VALATIE–The Kinderhook Town Board passed a resolution Monday night calling on Governor Cuomo and the state legislature to continue Aid & Incentives to Municipalities (AIM) in the proposed state budget.
Governor Cuomo announced in his 2019-20 executive budget in January that he would be cutting AIM funding for some municipalities. The state budget runs from April 1, 2019 to March 31, 2020. The town budget started January 1 and runs through December 2019.
Councilwoman Sally Hogan, who proposed the resolution, said that the City of Hudson would be the only municipality in the county to receive AIM funding in the next state budget.
At the board’s February 4 meeting, Supervisor Pat Grattan said the town has received the AIM funding from the state for as long as he can remember and that the town budgeted for the $50,661 from the state in 2019. Now, with this announcement of the cut, he said the town has a “$50,661 hole in the budget.”
Ms. Hogan pointed out that Village of Kinderhook will lose $6,803 and the Village of Valatie will lose $9,399 in AIM funding.
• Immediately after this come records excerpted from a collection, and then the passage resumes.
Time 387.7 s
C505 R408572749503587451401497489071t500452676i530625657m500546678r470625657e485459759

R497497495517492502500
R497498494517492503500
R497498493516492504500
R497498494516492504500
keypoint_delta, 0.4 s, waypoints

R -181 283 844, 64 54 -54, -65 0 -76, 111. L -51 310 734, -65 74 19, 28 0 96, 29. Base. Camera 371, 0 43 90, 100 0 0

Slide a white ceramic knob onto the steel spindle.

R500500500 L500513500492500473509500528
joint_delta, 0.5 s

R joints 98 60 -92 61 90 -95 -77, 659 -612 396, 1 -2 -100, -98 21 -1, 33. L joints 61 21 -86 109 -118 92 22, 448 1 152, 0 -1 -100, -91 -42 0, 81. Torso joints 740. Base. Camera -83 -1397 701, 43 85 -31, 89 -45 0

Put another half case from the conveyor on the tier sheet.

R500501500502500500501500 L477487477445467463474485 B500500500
Village budgets run from June through May.
The Kinderhook Town resolution also points out that “aid to localities for local roads and bridges under the state’s Consolidated Local Street & Highway Improvement Program (CHIPs) was maintained at 2018-19 levels in the Executive Budget.” CHIPs funding is another source of state aid that towns and villages receive.
“Now therefore be it resolved that the Kinderhook Town Board, with support of the Kinderhook Village Board and the Valatie Village Board, respectfully call on Governor Cuomo to restore AIM payments to the 1,300 villages, towns and cities negatively impacted in his 30-Day Amendments to the Executive Budget and state legislative leaders negotiate to make AIM payments permanent to the state’s local governments,” the resolution reads.
Maria Lull, the supervisor of the Town of Chatham, wrote a letter to the editor published in The Columbia Paper January 31 saying that her board also urged the governor to not cut AIM and other state aid. “State aid and AIM are extremely important to the towns who depend upon reliable state funding,” she wrote. She said the cut would “burden our local municipal government, making it necessary to either cut services, lay-off employees, and/or increase taxes.”
According to the Fiscal Year 2020 Executive Budget, the state has annually disbursed approximately $715 million in AIM to cities, towns and villages.
In this executive budget, “towns and villages for which AIM makes up less than 2% of total expenditures, as reported to the State Comptroller for their local fiscal years ending in 2017, would have their AIM eliminated. The affected municipalities have nearly $1.6 billion in reserves, more than 26 times the loss in revenue…. This proposal would eliminate AIM to those municipalities, while preserving it for those municipalities that rely on it most,” the budget reads.
The full document is at www.budget.ny.gov/pubs/archive/fy20/exec/fp/fy20fp-ex.pdf.
NYCOM, a state advocacy group for mayors and other municipal officers, said that lose of AIM would take a total of $16.4 million away from 480 of the 531 villages across the state.
The state Legislature reviews the executive budget before it is finalized and becomes the state budget. The governor and the Office of Comptroller recently announced that there is a $2.3 billion shortfall in the budget.
The Kinderhook Town resolution will be sent to Governor Cuomo, state Senator Daphne Jordan (R-43rd), Assemblyman Jake Ashby (R-107th), the county Board of Supervisors, the mayors of the villages of Kinderhook and Valatie, and New York State Division of the Budget Director Robert Mujica.
In a press statement, Senator Jordan has already addressed the issue, saying, “It’s disappointing that the governor’s trying to balance the state budget on the backs of local taxpayers and local communities. I actually served in town government and know that localities do more with less and have already tightened their belts – and then some. The governor’s proposed AIM funding cuts amount to a shortsighted policy warranting immediate reconsideration. My Senate Republican colleagues and I will fight to restore the governor’s proposed AIM cuts.”
Also at the meeting:
• Supervisor Grattan asked residents who are seniors citizens and are interested in using a bus for transportation around town to contact the town clerk’s office. He said the clerk will make a list and the Town Board can “do an assessment of needs” to find out if the town can offer the service. Councilwoman Patsy Leader said the board needed to reach out to local seniors in person to let them know about the list. She also said that if the town does offer a bus service in the future it should have stops at the Hannaford supermarket and CVS. Residents can call Town Clerk Kim Pinkowski at 518 784-2233 ext. 301
• There is an opening on the town’s Smart Climate Committee. Mr. Grattan said the board would be looking for a new member
• Mr. Grattan also announced that the new electric car charging station in front the Martin H. Glynn Municipal Building, where the town hall is located, is up and running. The town received a grant from the state to put in the charging station. Part of the grant also covers the cost of charging at the station so charging is free to electric vehicle drivers for two years.
The next town board meeting will Monday, March 4 at 7 p.m. in the Glynn Municipal Building on Church Street.